One such pilot program is operating on Stuart Island in Washington State. There the Stuart Island Energy Initiative has built a complete, closed-loop system: Solar panels power an electrolyzer, which makes hydrogen. The hydrogen is stored in a 500 U.S.gal tank at 200 psi, and runs a ReliOn fuel cell to provide full electric back-up to the off-the-grid residence. Another closed system loop was unveiled in late 2011 in Hempstead, NY.

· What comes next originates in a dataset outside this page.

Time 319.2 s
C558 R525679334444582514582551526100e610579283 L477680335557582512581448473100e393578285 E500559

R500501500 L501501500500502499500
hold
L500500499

Fuel cells can be used with low-quality gas from landfills or waste-water treatment plants to generate power and lower methane emissions. A 2.8 MW fuel cell plant in California is said to be the largest of the type. Small-scale (sub-5kWhr) fuel cells are being developed for use in residential off-grid deployment.

===Cogeneration===

Combined heat and power (CHP) fuel cell systems, including micro combined heat and power (MicroCHP) systems are used to generate both electricity and heat for homes (see home fuel cell), office building and factories. The system generates constant electric power (selling excess power back to the grid when it is not consumed), and at the same time produces hot air and water from the waste heat. As the result CHP systems have the potential to save primary energy as they can make use of waste heat which is generally rejected by thermal energy conversion systems. A typical capacity range of home fuel cell is 1–3 kW_{el}, 4–8 kW_{th}. CHP systems linked to absorption chillers use their waste heat for refrigeration.

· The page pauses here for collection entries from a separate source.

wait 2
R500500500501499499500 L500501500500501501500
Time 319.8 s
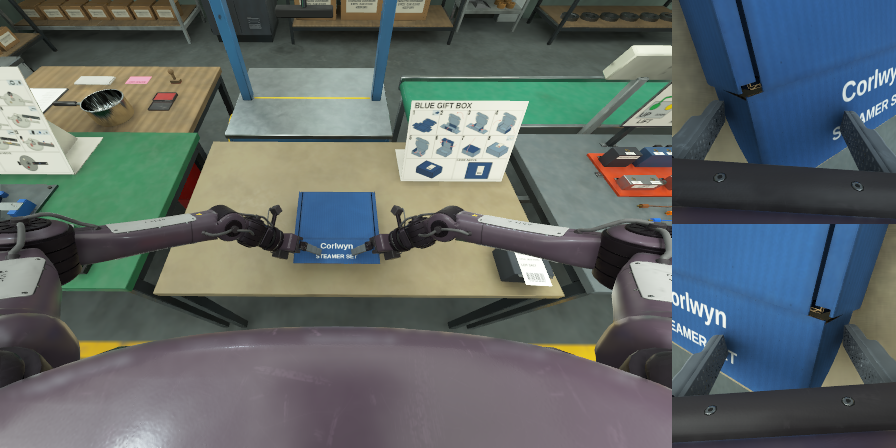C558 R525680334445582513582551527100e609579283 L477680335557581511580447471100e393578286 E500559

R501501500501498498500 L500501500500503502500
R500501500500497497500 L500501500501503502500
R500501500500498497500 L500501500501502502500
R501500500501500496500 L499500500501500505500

The waste heat from fuel cells can be diverted during the summer directly into the ground providing further cooling while the waste heat during winter can be pumped directly into the building. The University of Minnesota owns the patent rights to this type of system.

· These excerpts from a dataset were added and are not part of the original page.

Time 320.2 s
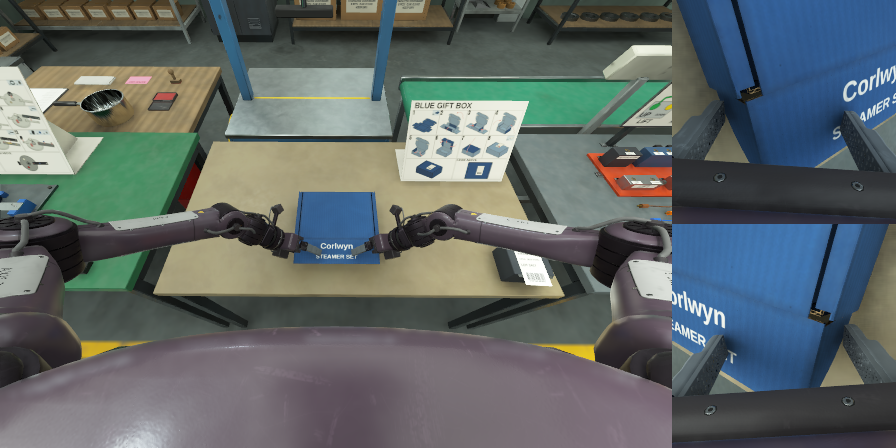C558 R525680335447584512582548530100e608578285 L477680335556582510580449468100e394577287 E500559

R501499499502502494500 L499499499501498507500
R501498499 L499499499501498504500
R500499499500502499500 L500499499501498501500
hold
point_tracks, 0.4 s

Co-generation systems can reach 85% efficiency (40–60% electric and the remainder as thermal). Phosphoric-acid fuel cells (PAFC) comprise the largest segment of existing CHP products worldwide and can provide combined efficiencies close to 90%. Molten carbonate (MCFC) and solid-oxide fuel cells (SOFC) are also used for combined heat and power generation and have electrical energy efficiencies around 60%. Disadvantages of co-generation systems include slow ramping up and down rates, high cost and short lifetime. Also their need to have a hot water storage tank to smooth out the thermal heat production was a serious disadvantage in the domestic market place where space in domestic properties is at a great premium.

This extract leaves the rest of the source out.